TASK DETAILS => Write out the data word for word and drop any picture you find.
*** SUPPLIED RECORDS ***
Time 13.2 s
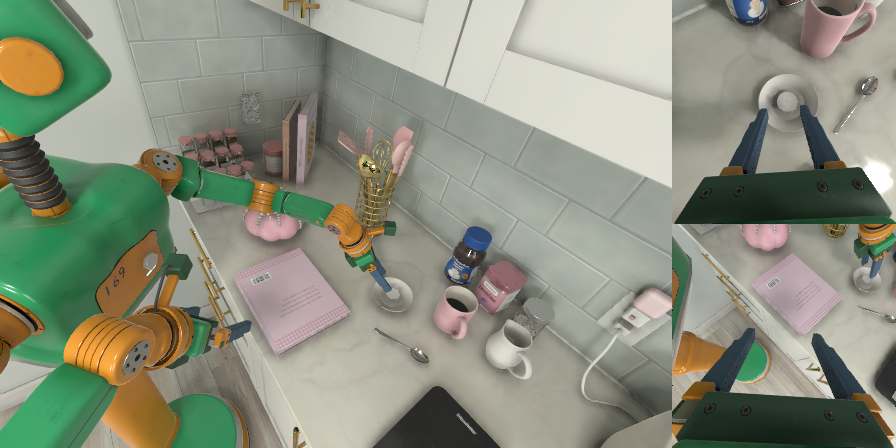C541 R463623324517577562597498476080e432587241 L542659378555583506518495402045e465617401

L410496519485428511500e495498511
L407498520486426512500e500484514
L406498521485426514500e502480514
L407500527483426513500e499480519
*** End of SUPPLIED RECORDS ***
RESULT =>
Time 13.2 s
C541 R463623324517577562597498476080e432587241 L542659378555583506518495402045e465617401

L410496519485428511500e495498511
L407498520486426512500e500484514
L406498521485426514500e502480514
L407500527483426513500e499480519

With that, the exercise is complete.